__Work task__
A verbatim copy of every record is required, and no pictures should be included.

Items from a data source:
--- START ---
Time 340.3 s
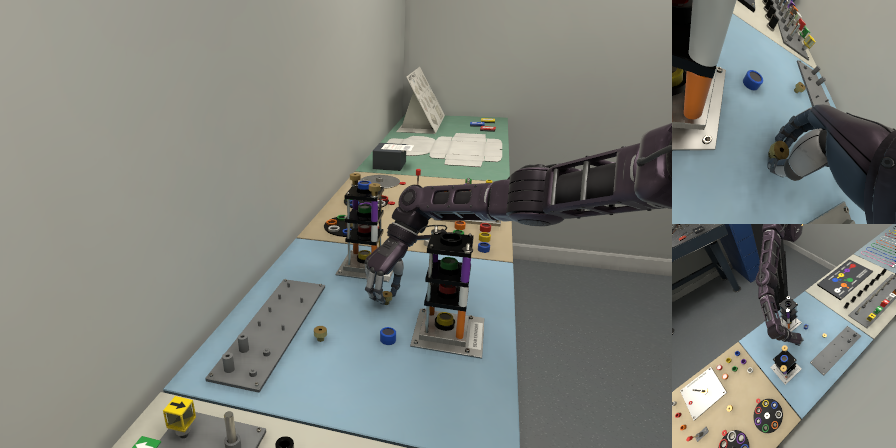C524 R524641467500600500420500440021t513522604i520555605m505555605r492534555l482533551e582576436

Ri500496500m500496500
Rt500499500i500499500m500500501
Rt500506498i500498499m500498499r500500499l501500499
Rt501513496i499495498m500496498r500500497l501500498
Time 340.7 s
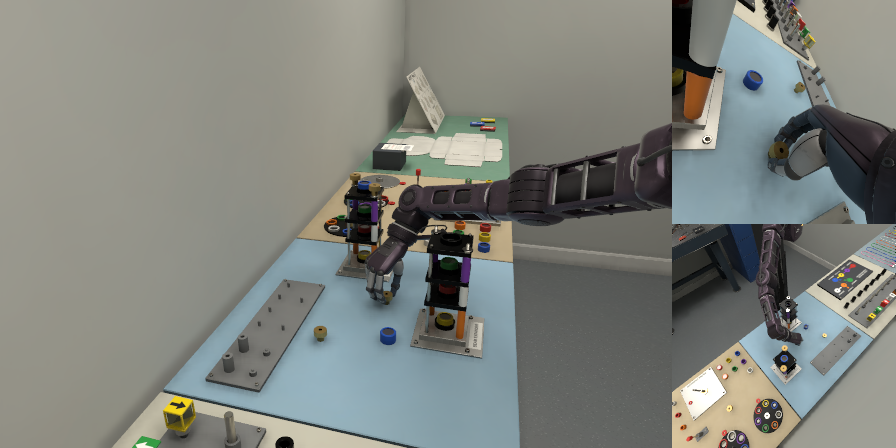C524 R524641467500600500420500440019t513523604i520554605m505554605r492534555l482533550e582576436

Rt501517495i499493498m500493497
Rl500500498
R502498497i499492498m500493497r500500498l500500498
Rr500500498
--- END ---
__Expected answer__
Time 340.3 s
C524 R524641467500600500420500440021t513522604i520555605m505555605r492534555l482533551e582576436

Ri500496500m500496500
Rt500499500i500499500m500500501
Rt500506498i500498499m500498499r500500499l501500499
Rt501513496i499495498m500496498r500500497l501500498
Time 340.7 s
C524 R524641467500600500420500440019t513523604i520554605m505554605r492534555l482533550e582576436

Rt501517495i499493498m500493497
Rl500500498
R502498497i499492498m500493497r500500498l500500498
Rr500500498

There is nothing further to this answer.